Scientific classification
- Kingdom: Animalia
- Phylum: Chordata
- Class: Actinopterygii
- Division: Teleostei
- Order: Scombriformes
- Family: Scombridae
- Tribe: Scombrini
- Genus: Scomber
- Species: S. scombrus
- Binomial name: Scomber scombrus Linnaeus, 1758
- Synonyms: Scomber scomber Linnaeus, 1758 Scomber glauciscus Pallas, 1814 Scomber vernalis Mitchill, 1815 Scomber vulgaris Fleming, 1828 Scomber vulgaris Wood, 1837 Scomber punctatus Couch, 1849 Scomber scriptus Couch, 1863

= Atlantic mackerel =

- Authority: Linnaeus, 1758
- Conservation status: LC
- Synonyms: Scomber scomber Linnaeus, 1758, Scomber glauciscus Pallas, 1814, Scomber vernalis Mitchill, 1815, Scomber vulgaris Fleming, 1828, Scomber vulgaris Wood, 1837, Scomber punctatus Couch, 1849, Scomber scriptus Couch, 1863

Species of fish

The Atlantic mackerel (Scomber scombrus), also known as Boston mackerel, Norwegian mackerel, Scottish mackerel or just mackerel, is a species of mackerel found in the temperate waters of the Mediterranean Sea, the Black Sea, and the northern Atlantic Ocean, where it is extremely common and occurs in huge shoals in the epipelagic zone down to about 200 m. It spends the warmer months close to shore and near the ocean surface, appearing along the coast in spring and departing with the arrival of colder weather in the fall and winter months. During the fall and winter, it migrates out into deeper and more southern water, seeking warmer temperatures.

The Atlantic mackerel's body is elongate, steel-blue marked with wavy black lines dorsally and silvery-white ventrally, its snout long and pointed. It possesses two spiny dorsal fins, which are spaced far apart, two pectoral fins, and small caudal and anal fins, also spaced far apart. 4–6 dorsal finlets and 5 anal finlets are typical among members of this species. The fish's body tapers down its length, ending with a large tail fin. Typical size for a mature fish is 30 cm, but individuals have been caught as large as 60 cm. The maximum published weight is 3.4 kg. Reproduction, which is oviparous, occurs near the shore in the spring and summer, during which a female can produce as many as 450,000 eggs. Juveniles reach sexual maturity at around 2 years of age and can live to be 17.
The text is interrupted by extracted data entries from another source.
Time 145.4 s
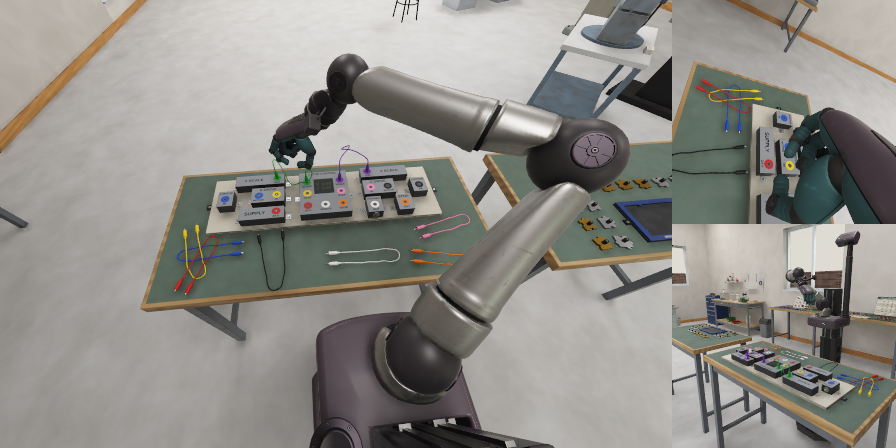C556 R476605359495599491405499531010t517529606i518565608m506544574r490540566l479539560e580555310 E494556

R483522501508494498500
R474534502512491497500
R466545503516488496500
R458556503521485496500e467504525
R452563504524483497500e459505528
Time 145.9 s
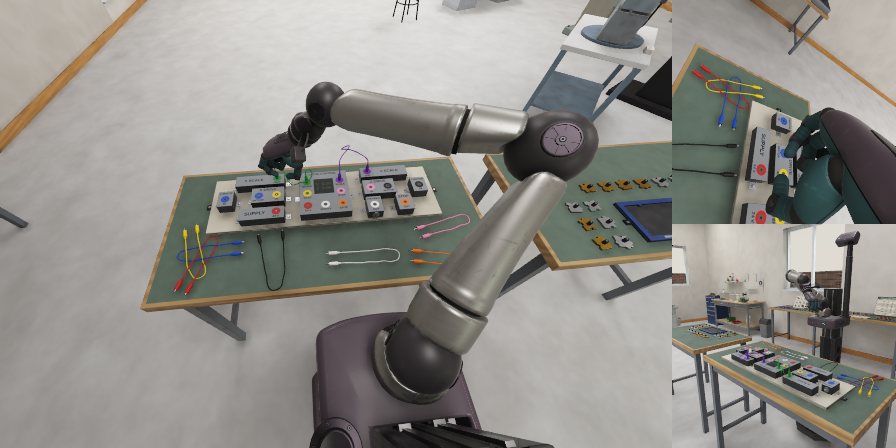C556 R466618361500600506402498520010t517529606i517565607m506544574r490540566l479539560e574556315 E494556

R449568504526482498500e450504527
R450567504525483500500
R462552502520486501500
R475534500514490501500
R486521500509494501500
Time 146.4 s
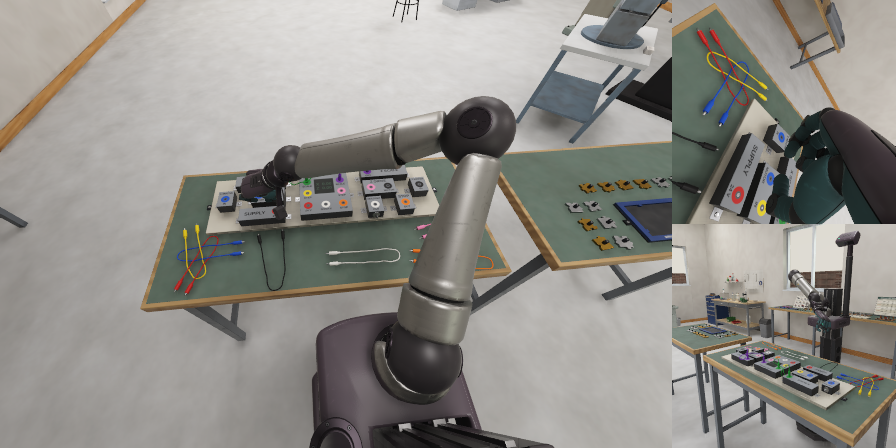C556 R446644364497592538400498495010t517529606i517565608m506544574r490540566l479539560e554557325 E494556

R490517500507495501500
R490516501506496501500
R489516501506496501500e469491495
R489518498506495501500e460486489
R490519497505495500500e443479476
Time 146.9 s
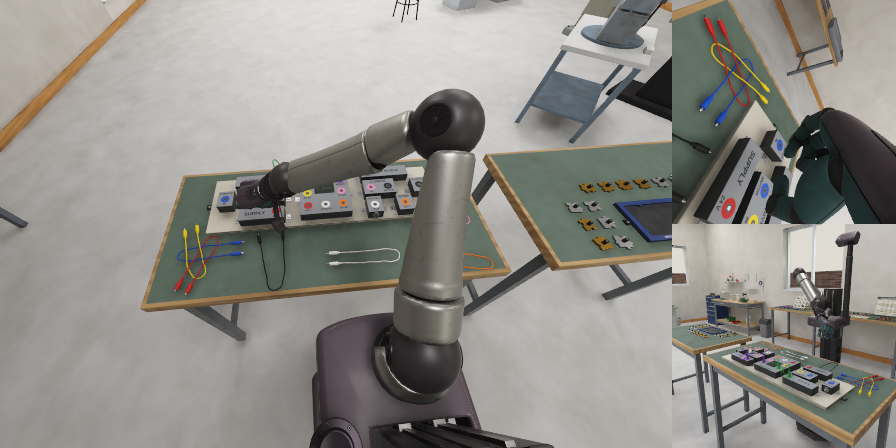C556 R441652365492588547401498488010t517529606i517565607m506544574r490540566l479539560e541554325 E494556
A highly commercial species, the Atlantic mackerel is sought after for its meat, which is strong in flavor and high in oil content and omega-3 fatty acids among other nutrients. Nearly 1 million tonnes of Atlantic mackerel are caught each year globally, the bulk of which is sold fresh, frozen, smoked, or canned. Despite its highly commercial status, the Atlantic mackerel is listed as Least Concern by the International Union for Conservation of Nature (IUCN) and global catch has remained sustainable.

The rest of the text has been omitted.